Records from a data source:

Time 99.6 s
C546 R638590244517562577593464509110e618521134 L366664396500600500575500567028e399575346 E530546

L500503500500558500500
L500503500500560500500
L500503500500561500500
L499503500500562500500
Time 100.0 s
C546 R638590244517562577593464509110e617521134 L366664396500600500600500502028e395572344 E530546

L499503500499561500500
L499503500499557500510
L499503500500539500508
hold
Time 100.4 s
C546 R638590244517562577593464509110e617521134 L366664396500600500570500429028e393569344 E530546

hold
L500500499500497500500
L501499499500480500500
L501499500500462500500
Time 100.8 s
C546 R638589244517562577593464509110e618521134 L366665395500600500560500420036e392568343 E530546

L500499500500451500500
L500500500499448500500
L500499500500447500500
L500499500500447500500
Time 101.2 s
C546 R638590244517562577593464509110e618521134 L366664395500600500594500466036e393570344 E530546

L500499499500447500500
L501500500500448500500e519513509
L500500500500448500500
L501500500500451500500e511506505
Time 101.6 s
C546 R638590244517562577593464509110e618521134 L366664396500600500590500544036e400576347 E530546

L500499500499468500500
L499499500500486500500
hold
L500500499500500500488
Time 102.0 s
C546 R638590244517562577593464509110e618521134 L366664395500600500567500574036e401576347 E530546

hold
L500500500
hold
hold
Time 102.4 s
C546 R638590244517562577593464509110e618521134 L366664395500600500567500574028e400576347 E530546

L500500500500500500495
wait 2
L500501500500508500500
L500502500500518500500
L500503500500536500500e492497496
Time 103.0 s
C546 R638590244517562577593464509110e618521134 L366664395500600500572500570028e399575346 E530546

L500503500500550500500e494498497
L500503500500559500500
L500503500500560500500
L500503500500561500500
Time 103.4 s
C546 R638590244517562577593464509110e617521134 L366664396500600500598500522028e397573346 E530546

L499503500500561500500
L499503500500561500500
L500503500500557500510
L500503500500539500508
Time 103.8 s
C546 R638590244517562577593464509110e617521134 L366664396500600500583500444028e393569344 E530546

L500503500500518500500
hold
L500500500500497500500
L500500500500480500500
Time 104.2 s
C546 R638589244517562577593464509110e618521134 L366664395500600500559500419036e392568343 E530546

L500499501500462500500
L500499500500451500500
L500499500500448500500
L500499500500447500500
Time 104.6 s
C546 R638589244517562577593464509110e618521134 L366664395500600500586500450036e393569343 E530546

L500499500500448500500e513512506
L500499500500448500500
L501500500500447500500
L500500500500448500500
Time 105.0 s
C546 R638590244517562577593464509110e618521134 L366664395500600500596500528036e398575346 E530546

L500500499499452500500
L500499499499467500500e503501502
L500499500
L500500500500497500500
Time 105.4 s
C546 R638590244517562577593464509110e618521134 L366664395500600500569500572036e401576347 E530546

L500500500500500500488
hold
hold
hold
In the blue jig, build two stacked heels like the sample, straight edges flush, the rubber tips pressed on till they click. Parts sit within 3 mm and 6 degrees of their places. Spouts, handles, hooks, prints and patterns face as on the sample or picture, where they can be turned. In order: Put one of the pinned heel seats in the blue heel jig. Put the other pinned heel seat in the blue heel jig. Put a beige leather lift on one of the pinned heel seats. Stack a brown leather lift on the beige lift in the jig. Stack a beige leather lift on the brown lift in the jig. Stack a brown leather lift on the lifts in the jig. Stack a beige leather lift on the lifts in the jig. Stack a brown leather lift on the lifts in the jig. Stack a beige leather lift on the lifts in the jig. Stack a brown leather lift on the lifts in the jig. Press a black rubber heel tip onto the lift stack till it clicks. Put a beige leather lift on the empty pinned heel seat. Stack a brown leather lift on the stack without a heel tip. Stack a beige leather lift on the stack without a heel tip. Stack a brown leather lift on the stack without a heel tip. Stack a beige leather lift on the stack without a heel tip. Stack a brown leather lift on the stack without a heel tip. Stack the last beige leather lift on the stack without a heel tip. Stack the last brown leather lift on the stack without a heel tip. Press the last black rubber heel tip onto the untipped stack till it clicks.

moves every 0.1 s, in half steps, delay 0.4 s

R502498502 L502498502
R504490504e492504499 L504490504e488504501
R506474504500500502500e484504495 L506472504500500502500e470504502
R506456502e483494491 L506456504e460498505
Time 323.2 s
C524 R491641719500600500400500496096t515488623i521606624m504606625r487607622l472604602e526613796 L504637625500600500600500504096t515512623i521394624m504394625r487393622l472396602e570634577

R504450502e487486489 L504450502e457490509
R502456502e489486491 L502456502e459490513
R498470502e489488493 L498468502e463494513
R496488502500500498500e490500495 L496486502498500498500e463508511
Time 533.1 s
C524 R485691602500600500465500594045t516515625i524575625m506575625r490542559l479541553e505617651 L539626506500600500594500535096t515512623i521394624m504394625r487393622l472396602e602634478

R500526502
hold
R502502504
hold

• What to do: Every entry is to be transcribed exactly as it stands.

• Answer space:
Time 99.6 s
C546 R638590244517562577593464509110e618521134 L366664396500600500575500567028e399575346 E530546

L500503500500558500500
L500503500500560500500
L500503500500561500500
L499503500500562500500
Time 100.0 s
C546 R638590244517562577593464509110e617521134 L366664396500600500600500502028e395572344 E530546

L499503500499561500500
L499503500499557500510
L499503500500539500508
hold
Time 100.4 s
C546 R638590244517562577593464509110e617521134 L366664396500600500570500429028e393569344 E530546

hold
L500500499500497500500
L501499499500480500500
L501499500500462500500
Time 100.8 s
C546 R638589244517562577593464509110e618521134 L366665395500600500560500420036e392568343 E530546

L500499500500451500500
L500500500499448500500
L500499500500447500500
L500499500500447500500
Time 101.2 s
C546 R638590244517562577593464509110e618521134 L366664395500600500594500466036e393570344 E530546

L500499499500447500500
L501500500500448500500e519513509
L500500500500448500500
L501500500500451500500e511506505
Time 101.6 s
C546 R638590244517562577593464509110e618521134 L366664396500600500590500544036e400576347 E530546

L500499500499468500500
L499499500500486500500
hold
L500500499500500500488
Time 102.0 s
C546 R638590244517562577593464509110e618521134 L366664395500600500567500574036e401576347 E530546

hold
L500500500
hold
hold
Time 102.4 s
C546 R638590244517562577593464509110e618521134 L366664395500600500567500574028e400576347 E530546

L500500500500500500495
wait 2
L500501500500508500500
L500502500500518500500
L500503500500536500500e492497496
Time 103.0 s
C546 R638590244517562577593464509110e618521134 L366664395500600500572500570028e399575346 E530546

L500503500500550500500e494498497
L500503500500559500500
L500503500500560500500
L500503500500561500500
Time 103.4 s
C546 R638590244517562577593464509110e617521134 L366664396500600500598500522028e397573346 E530546

L499503500500561500500
L499503500500561500500
L500503500500557500510
L500503500500539500508
Time 103.8 s
C546 R638590244517562577593464509110e617521134 L366664396500600500583500444028e393569344 E530546

L500503500500518500500
hold
L500500500500497500500
L500500500500480500500
Time 104.2 s
C546 R638589244517562577593464509110e618521134 L366664395500600500559500419036e392568343 E530546

L500499501500462500500
L500499500500451500500
L500499500500448500500
L500499500500447500500
Time 104.6 s
C546 R638589244517562577593464509110e618521134 L366664395500600500586500450036e393569343 E530546

L500499500500448500500e513512506
L500499500500448500500
L501500500500447500500
L500500500500448500500
Time 105.0 s
C546 R638590244517562577593464509110e618521134 L366664395500600500596500528036e398575346 E530546

L500500499499452500500
L500499499499467500500e503501502
L500499500
L500500500500497500500
Time 105.4 s
C546 R638590244517562577593464509110e618521134 L366664395500600500569500572036e401576347 E530546

L500500500500500500488
hold
hold
hold
In the blue jig, build two stacked heels like the sample, straight edges flush, the rubber tips pressed on till they click. Parts sit within 3 mm and 6 degrees of their places. Spouts, handles, hooks, prints and patterns face as on the sample or picture, where they can be turned. In order: Put one of the pinned heel seats in the blue heel jig. Put the other pinned heel seat in the blue heel jig. Put a beige leather lift on one of the pinned heel seats. Stack a brown leather lift on the beige lift in the jig. Stack a beige leather lift on the brown lift in the jig. Stack a brown leather lift on the lifts in the jig. Stack a beige leather lift on the lifts in the jig. Stack a brown leather lift on the lifts in the jig. Stack a beige leather lift on the lifts in the jig. Stack a brown leather lift on the lifts in the jig. Press a black rubber heel tip onto the lift stack till it clicks. Put a beige leather lift on the empty pinned heel seat. Stack a brown leather lift on the stack without a heel tip. Stack a beige leather lift on the stack without a heel tip. Stack a brown leather lift on the stack without a heel tip. Stack a beige leather lift on the stack without a heel tip. Stack a brown leather lift on the stack without a heel tip. Stack the last beige leather lift on the stack without a heel tip. Stack the last brown leather lift on the stack without a heel tip. Press the last black rubber heel tip onto the untipped stack till it clicks.

moves every 0.1 s, in half steps, delay 0.4 s

R502498502 L502498502
R504490504e492504499 L504490504e488504501
R506474504500500502500e484504495 L506472504500500502500e470504502
R506456502e483494491 L506456504e460498505
Time 323.2 s
C524 R491641719500600500400500496096t515488623i521606624m504606625r487607622l472604602e526613796 L504637625500600500600500504096t515512623i521394624m504394625r487393622l472396602e570634577

R504450502e487486489 L504450502e457490509
R502456502e489486491 L502456502e459490513
R498470502e489488493 L498468502e463494513
R496488502500500498500e490500495 L496486502498500498500e463508511
Time 533.1 s
C524 R485691602500600500465500594045t516515625i524575625m506575625r490542559l479541553e505617651 L539626506500600500594500535096t515512623i521394624m504394625r487393622l472396602e602634478

R500526502
hold
R502502504
hold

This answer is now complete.